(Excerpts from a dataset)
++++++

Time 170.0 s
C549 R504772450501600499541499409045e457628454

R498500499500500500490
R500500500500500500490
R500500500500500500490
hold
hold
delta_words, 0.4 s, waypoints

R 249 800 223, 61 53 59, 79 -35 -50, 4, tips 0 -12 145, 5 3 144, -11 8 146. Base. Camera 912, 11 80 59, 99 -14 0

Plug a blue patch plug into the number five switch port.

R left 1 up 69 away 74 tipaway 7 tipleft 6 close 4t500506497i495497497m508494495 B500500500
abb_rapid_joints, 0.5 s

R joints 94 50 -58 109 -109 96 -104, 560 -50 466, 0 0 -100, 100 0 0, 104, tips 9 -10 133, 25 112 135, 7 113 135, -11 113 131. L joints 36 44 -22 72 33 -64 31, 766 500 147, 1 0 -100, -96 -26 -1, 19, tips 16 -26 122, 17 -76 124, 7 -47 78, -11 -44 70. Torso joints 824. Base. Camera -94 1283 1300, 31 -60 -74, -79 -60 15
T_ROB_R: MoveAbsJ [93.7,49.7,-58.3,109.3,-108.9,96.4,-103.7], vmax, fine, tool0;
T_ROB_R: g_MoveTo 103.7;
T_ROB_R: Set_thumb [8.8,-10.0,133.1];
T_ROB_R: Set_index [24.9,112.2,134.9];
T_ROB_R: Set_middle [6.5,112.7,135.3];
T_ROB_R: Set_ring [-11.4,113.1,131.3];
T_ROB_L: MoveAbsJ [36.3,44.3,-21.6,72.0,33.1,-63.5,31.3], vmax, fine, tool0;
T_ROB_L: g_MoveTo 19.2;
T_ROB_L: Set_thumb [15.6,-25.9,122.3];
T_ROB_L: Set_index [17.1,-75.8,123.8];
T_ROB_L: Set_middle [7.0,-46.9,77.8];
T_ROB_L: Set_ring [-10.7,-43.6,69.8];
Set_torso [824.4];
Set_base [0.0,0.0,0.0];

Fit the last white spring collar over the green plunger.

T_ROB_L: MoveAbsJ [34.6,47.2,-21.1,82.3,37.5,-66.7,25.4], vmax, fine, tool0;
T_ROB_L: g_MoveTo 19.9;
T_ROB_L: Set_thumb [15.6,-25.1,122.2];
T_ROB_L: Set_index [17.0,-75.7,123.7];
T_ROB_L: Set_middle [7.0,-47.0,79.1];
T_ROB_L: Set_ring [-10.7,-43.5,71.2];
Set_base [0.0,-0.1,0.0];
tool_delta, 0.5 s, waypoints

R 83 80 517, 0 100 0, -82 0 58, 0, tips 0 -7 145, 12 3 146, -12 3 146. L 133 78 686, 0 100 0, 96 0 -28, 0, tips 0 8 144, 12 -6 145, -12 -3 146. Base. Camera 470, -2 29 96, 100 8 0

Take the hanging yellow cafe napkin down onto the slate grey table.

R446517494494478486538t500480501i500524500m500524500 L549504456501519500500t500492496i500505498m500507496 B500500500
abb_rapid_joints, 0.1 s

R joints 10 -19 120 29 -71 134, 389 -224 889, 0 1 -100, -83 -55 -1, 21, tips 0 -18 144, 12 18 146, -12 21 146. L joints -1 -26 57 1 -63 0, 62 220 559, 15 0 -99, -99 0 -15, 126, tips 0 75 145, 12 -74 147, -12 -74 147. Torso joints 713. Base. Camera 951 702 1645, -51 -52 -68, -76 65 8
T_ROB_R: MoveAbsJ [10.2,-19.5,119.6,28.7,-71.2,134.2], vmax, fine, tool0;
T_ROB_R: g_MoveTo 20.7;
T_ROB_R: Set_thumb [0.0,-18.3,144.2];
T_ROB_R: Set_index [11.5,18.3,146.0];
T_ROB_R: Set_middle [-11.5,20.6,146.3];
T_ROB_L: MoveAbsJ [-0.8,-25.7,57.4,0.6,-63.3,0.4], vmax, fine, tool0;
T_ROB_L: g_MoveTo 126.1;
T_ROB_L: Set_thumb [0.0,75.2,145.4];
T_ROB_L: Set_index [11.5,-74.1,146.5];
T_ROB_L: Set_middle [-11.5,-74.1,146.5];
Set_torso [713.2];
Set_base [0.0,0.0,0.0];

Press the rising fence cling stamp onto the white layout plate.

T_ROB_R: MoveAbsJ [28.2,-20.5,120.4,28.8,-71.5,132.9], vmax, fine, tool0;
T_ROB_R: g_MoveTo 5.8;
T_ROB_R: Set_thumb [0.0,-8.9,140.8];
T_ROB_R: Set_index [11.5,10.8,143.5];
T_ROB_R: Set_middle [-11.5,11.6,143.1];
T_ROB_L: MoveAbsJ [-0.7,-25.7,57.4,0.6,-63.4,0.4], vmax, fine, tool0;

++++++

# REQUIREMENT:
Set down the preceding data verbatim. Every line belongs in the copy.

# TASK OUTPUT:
Time 170.0 s
C549 R504772450501600499541499409045e457628454

R498500499500500500490
R500500500500500500490
R500500500500500500490
hold
hold
delta_words, 0.4 s, waypoints

R 249 800 223, 61 53 59, 79 -35 -50, 4, tips 0 -12 145, 5 3 144, -11 8 146. Base. Camera 912, 11 80 59, 99 -14 0

Plug a blue patch plug into the number five switch port.

R left 1 up 69 away 74 tipaway 7 tipleft 6 close 4t500506497i495497497m508494495 B500500500
abb_rapid_joints, 0.5 s

R joints 94 50 -58 109 -109 96 -104, 560 -50 466, 0 0 -100, 100 0 0, 104, tips 9 -10 133, 25 112 135, 7 113 135, -11 113 131. L joints 36 44 -22 72 33 -64 31, 766 500 147, 1 0 -100, -96 -26 -1, 19, tips 16 -26 122, 17 -76 124, 7 -47 78, -11 -44 70. Torso joints 824. Base. Camera -94 1283 1300, 31 -60 -74, -79 -60 15
T_ROB_R: MoveAbsJ [93.7,49.7,-58.3,109.3,-108.9,96.4,-103.7], vmax, fine, tool0;
T_ROB_R: g_MoveTo 103.7;
T_ROB_R: Set_thumb [8.8,-10.0,133.1];
T_ROB_R: Set_index [24.9,112.2,134.9];
T_ROB_R: Set_middle [6.5,112.7,135.3];
T_ROB_R: Set_ring [-11.4,113.1,131.3];
T_ROB_L: MoveAbsJ [36.3,44.3,-21.6,72.0,33.1,-63.5,31.3], vmax, fine, tool0;
T_ROB_L: g_MoveTo 19.2;
T_ROB_L: Set_thumb [15.6,-25.9,122.3];
T_ROB_L: Set_index [17.1,-75.8,123.8];
T_ROB_L: Set_middle [7.0,-46.9,77.8];
T_ROB_L: Set_ring [-10.7,-43.6,69.8];
Set_torso [824.4];
Set_base [0.0,0.0,0.0];

Fit the last white spring collar over the green plunger.

T_ROB_L: MoveAbsJ [34.6,47.2,-21.1,82.3,37.5,-66.7,25.4], vmax, fine, tool0;
T_ROB_L: g_MoveTo 19.9;
T_ROB_L: Set_thumb [15.6,-25.1,122.2];
T_ROB_L: Set_index [17.0,-75.7,123.7];
T_ROB_L: Set_middle [7.0,-47.0,79.1];
T_ROB_L: Set_ring [-10.7,-43.5,71.2];
Set_base [0.0,-0.1,0.0];
tool_delta, 0.5 s, waypoints

R 83 80 517, 0 100 0, -82 0 58, 0, tips 0 -7 145, 12 3 146, -12 3 146. L 133 78 686, 0 100 0, 96 0 -28, 0, tips 0 8 144, 12 -6 145, -12 -3 146. Base. Camera 470, -2 29 96, 100 8 0

Take the hanging yellow cafe napkin down onto the slate grey table.

R446517494494478486538t500480501i500524500m500524500 L549504456501519500500t500492496i500505498m500507496 B500500500
abb_rapid_joints, 0.1 s

R joints 10 -19 120 29 -71 134, 389 -224 889, 0 1 -100, -83 -55 -1, 21, tips 0 -18 144, 12 18 146, -12 21 146. L joints -1 -26 57 1 -63 0, 62 220 559, 15 0 -99, -99 0 -15, 126, tips 0 75 145, 12 -74 147, -12 -74 147. Torso joints 713. Base. Camera 951 702 1645, -51 -52 -68, -76 65 8
T_ROB_R: MoveAbsJ [10.2,-19.5,119.6,28.7,-71.2,134.2], vmax, fine, tool0;
T_ROB_R: g_MoveTo 20.7;
T_ROB_R: Set_thumb [0.0,-18.3,144.2];
T_ROB_R: Set_index [11.5,18.3,146.0];
T_ROB_R: Set_middle [-11.5,20.6,146.3];
T_ROB_L: MoveAbsJ [-0.8,-25.7,57.4,0.6,-63.3,0.4], vmax, fine, tool0;
T_ROB_L: g_MoveTo 126.1;
T_ROB_L: Set_thumb [0.0,75.2,145.4];
T_ROB_L: Set_index [11.5,-74.1,146.5];
T_ROB_L: Set_middle [-11.5,-74.1,146.5];
Set_torso [713.2];
Set_base [0.0,0.0,0.0];

Press the rising fence cling stamp onto the white layout plate.

T_ROB_R: MoveAbsJ [28.2,-20.5,120.4,28.8,-71.5,132.9], vmax, fine, tool0;
T_ROB_R: g_MoveTo 5.8;
T_ROB_R: Set_thumb [0.0,-8.9,140.8];
T_ROB_R: Set_index [11.5,10.8,143.5];
T_ROB_R: Set_middle [-11.5,11.6,143.1];
T_ROB_L: MoveAbsJ [-0.7,-25.7,57.4,0.6,-63.4,0.4], vmax, fine, tool0;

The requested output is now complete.